Lesson #2: Never Trick Policy Frameworks
“We thought we had found the ideal workaround for a known performance problem when the Kubernetes scheduler created significant application latency by denying CPU requests, seemingly without any valid reason. Turning off CPU throttling unleashed the full power of our host CPUs, instantly cutting application latency in half,” explained a DevOps engineer at an online travel booking platform. But a few weeks later, during a traffic spike, this workaround caused a dramatic chain reaction of node after node freezing due to Kubernetes no longer having the option to throttle traffic to protect its own core services. “By turning off dynamic throttling, we had created a dangerous Easter egg that added significant operational risk and ultimately led to application downtime of several hours.”
The chart shows an example of how we inform Kubernetes about storage requirements and priorities of our applications. If we ignore or code around these policy definitions, we risk problems down the road because the scheduler becomes now blind to at least part of the application’s runtime requirements (source: Kubernetes.io).
Lesson #3: Managed Cloud Services are not a Life Insurance
Amazon EKS, Azure AKS, and Google GKE all are good solutions to consume Kubernetes resources while offloading some of the deployment and management efforts to the hyperscalers. “The situation started heating up when our applications showed seemingly random intermittent latency spikes. We immediately started iterating through a series of load testing scenarios, but struck out entirely when it came to identifying the problem pattern. It seemed unlikely for EKS to be the culprit, since Amazon was not aware of any container networking problems on their end," says a software developer for a major Indian IT services outsourcer. In the end, the problem turned out to be an integration issue between a microservice running on Amazon’s EC2 platform and a specific container image running on EKS.

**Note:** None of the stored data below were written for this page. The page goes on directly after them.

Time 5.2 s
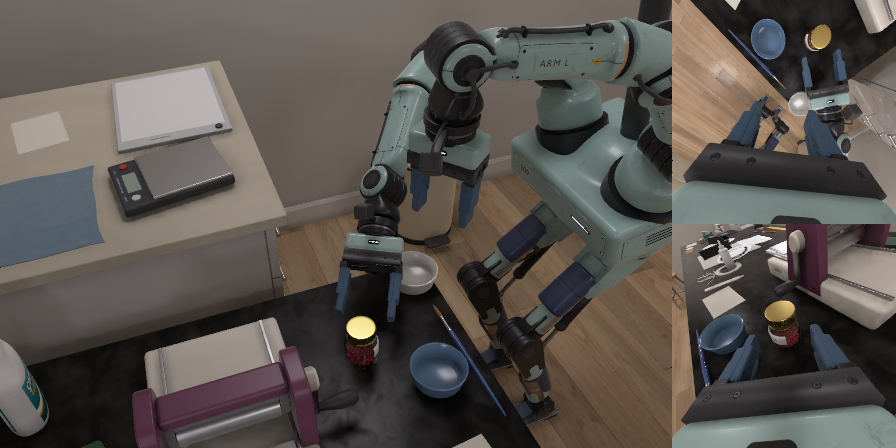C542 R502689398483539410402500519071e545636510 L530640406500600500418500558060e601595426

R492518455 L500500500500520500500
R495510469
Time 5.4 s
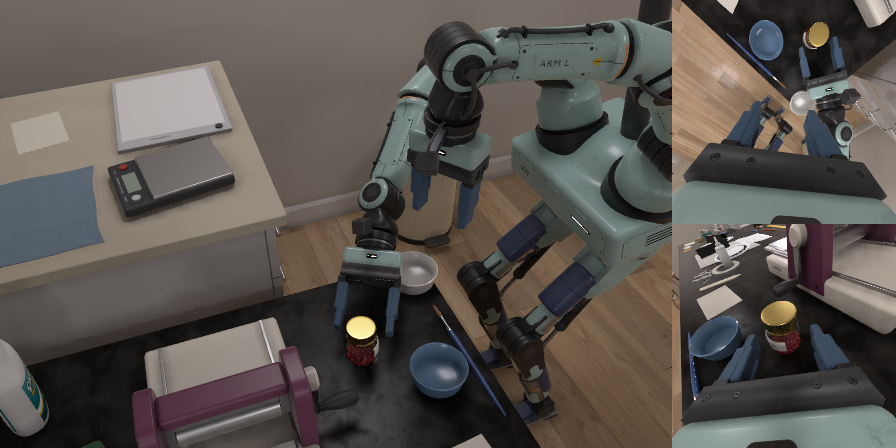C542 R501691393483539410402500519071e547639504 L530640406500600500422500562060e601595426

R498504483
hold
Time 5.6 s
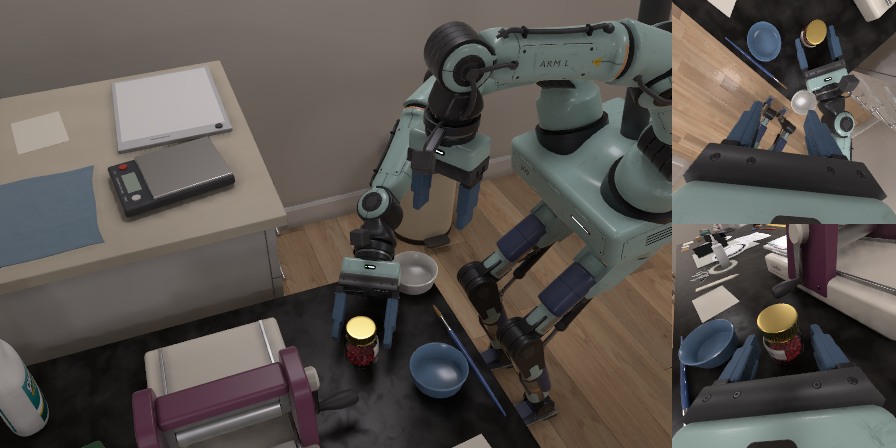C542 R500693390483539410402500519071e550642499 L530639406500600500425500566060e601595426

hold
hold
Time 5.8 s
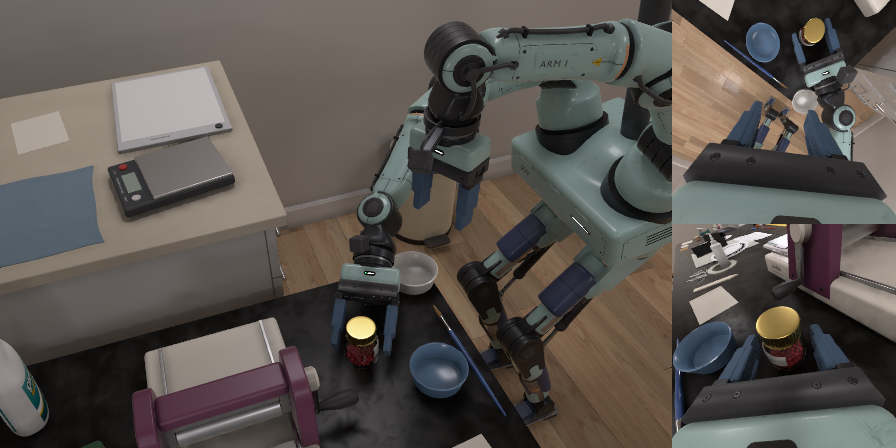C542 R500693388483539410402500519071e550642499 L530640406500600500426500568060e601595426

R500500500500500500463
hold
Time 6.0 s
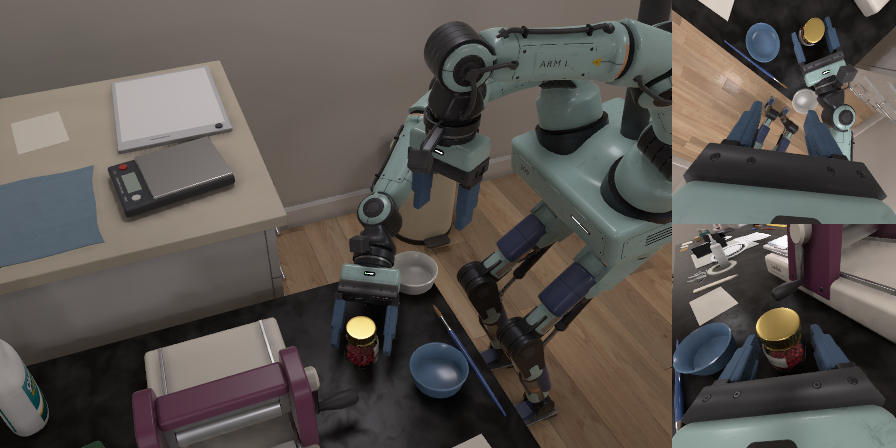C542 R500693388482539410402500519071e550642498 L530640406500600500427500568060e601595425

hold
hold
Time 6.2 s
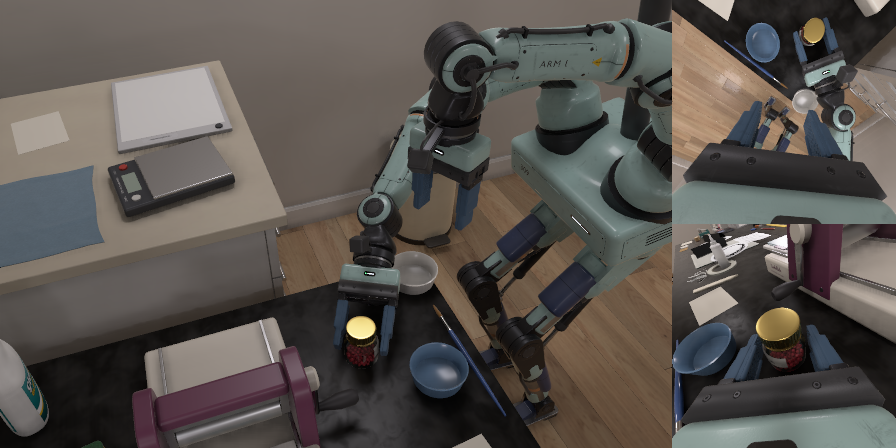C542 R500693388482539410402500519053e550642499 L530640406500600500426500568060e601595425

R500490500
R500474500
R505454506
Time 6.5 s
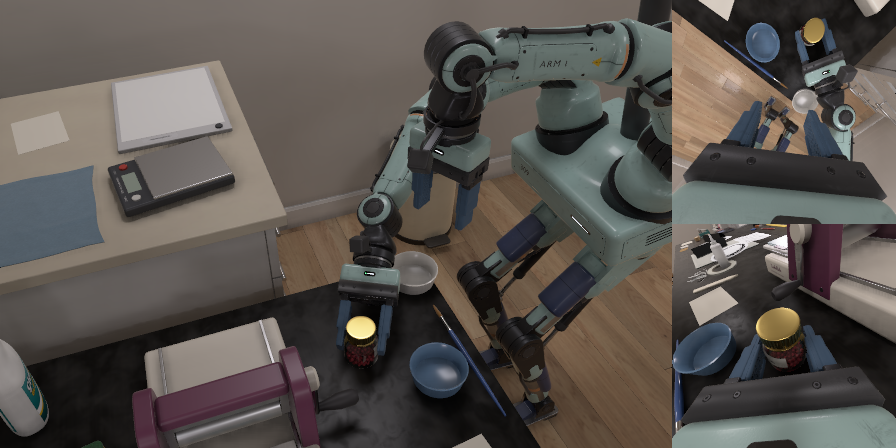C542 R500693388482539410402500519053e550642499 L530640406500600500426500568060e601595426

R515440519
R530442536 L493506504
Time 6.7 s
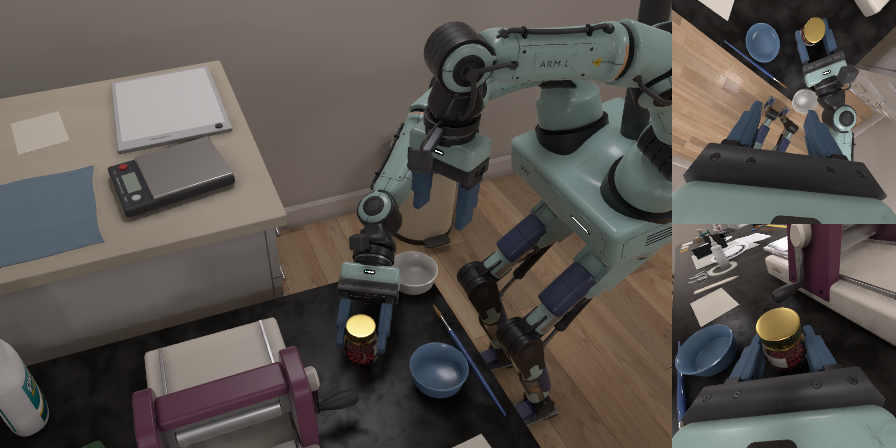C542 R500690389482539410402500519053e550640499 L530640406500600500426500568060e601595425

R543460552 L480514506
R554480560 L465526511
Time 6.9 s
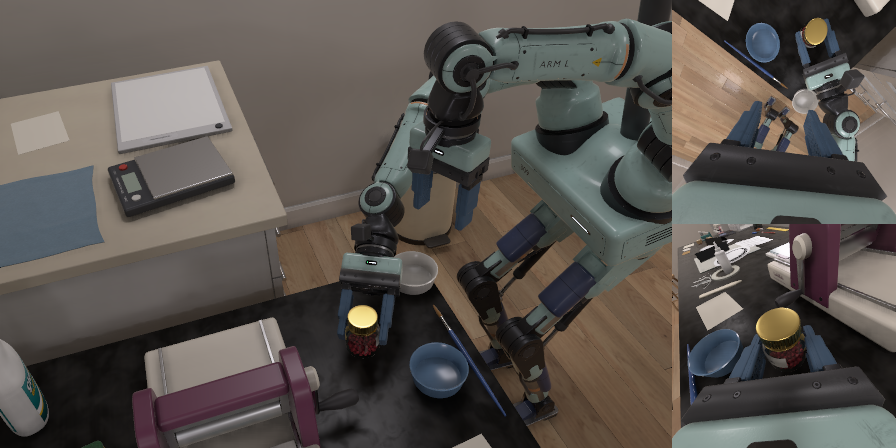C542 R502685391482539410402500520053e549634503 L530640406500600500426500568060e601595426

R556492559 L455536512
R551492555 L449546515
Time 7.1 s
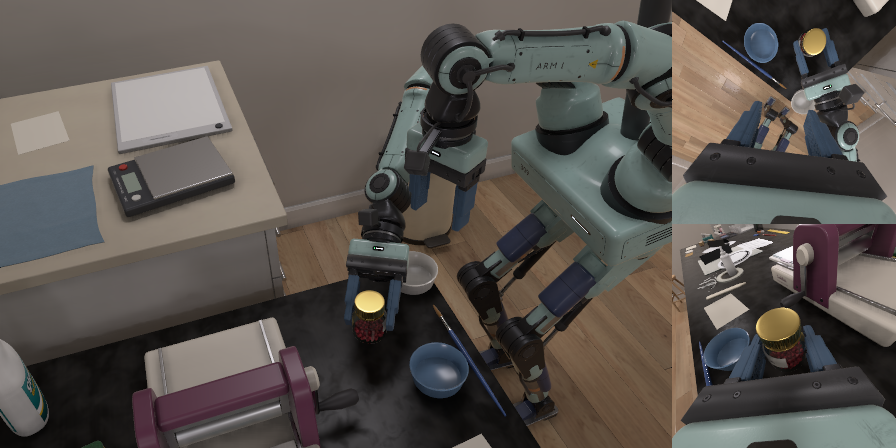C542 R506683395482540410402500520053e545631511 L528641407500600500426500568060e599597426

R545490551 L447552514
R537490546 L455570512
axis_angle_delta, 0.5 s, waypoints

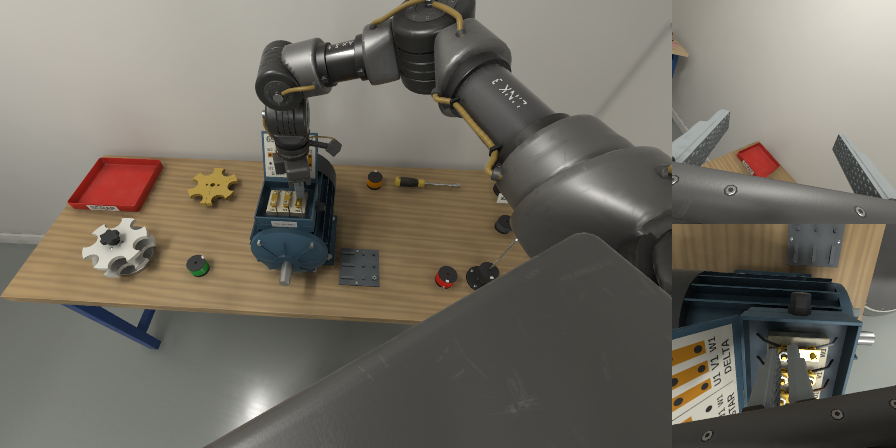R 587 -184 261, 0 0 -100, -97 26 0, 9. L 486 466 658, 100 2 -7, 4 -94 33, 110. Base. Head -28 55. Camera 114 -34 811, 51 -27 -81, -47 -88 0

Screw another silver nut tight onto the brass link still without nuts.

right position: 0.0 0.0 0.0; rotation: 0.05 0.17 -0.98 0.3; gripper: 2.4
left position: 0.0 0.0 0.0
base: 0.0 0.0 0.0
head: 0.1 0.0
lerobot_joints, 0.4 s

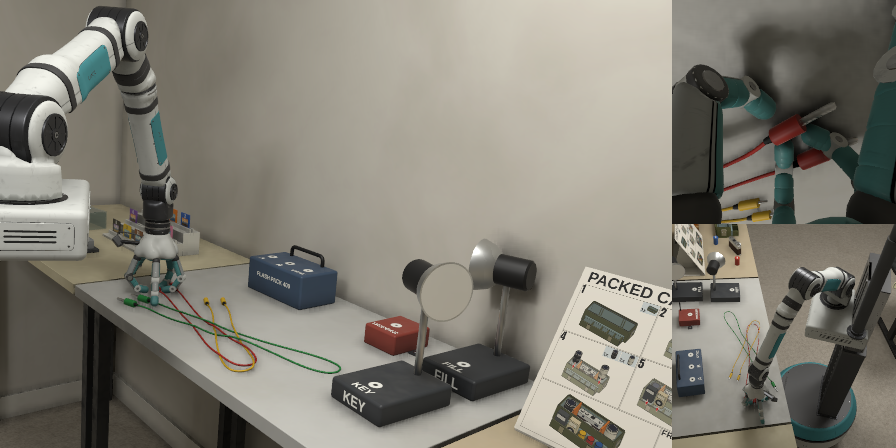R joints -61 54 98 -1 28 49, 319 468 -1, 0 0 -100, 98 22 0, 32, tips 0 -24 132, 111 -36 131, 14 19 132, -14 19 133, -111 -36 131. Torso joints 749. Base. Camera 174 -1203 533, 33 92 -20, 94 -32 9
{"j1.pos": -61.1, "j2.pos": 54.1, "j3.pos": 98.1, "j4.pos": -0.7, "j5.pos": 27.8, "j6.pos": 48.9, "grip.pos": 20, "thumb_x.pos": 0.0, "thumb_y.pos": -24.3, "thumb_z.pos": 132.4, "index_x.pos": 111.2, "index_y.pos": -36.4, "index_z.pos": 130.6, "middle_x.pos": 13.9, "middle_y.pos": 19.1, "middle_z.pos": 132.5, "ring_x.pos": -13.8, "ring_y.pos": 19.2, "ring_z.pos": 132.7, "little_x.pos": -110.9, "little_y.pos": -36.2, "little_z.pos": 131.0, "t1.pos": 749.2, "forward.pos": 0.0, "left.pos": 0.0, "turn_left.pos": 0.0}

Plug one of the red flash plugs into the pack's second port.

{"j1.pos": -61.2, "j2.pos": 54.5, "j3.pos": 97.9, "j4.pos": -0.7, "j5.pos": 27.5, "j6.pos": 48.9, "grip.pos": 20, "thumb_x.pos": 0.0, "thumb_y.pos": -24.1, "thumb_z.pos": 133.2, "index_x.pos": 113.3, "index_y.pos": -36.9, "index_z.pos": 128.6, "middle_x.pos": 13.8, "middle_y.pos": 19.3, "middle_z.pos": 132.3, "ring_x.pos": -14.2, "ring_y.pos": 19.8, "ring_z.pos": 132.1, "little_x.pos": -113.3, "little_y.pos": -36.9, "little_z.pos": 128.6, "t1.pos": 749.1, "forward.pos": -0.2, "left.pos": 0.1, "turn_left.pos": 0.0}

The chart shows how Amazon’s managed Kubernetes service (EKS) still needs integration with the rest of the AWS universe. Each integration point brings a certain operational risk for Kubernetes applications (source: AWS).
Lesson #4: Blueprints Need to be Part of GitOps
“Having used Terraform across our organization for years, I can tell you that there is no such thing as infrastructure-independent application blueprints. The manual effort involved in continuously maintaining different sets of configuration parameters for different clouds makes no business sense,” said the VP of Corporate Cloud Operations of a major German online portal. “Our main challenge now is to keep all of the different blueprints under central control, centrally updated, and audit-ready. We are simply missing a unified control center where we can specify, code, and observe compliance controls across data center, AWS, Google Cloud, Azure, and any potential future deployment option.” This quote exactly describes the key requirement for “starting left,” which is: to be able to centrally manage and control applications throughout their lifecycle, we need one central repository storing all application and infrastructure code, without exception.
This brilliant single chart explanation of GitOps captures the importance of having all application and infrastructure code in one place (source: @luisfaceira).
Lesson #5: Backup and Restore Need a Refresh
“We found out the hard way that backing up entire application environments has become tricky when microservices and traditional enterprise applications are mixed together. At first, when we restored the quality control application for our CNC machines, we thought we were in the clear. However, then it turned out that there were seemingly inexplicable errors in the control data. Eventually, we found that these errors were due to one of our microservices dumping operations parameters to a local drive that was not part of the backup routine,” explained a software engineer at a metal parts manufacturer. This example illustrates that the traditional backup approach needs to be replaced with a new application-centric paradigm, where coding around backup coverage is no longer possible.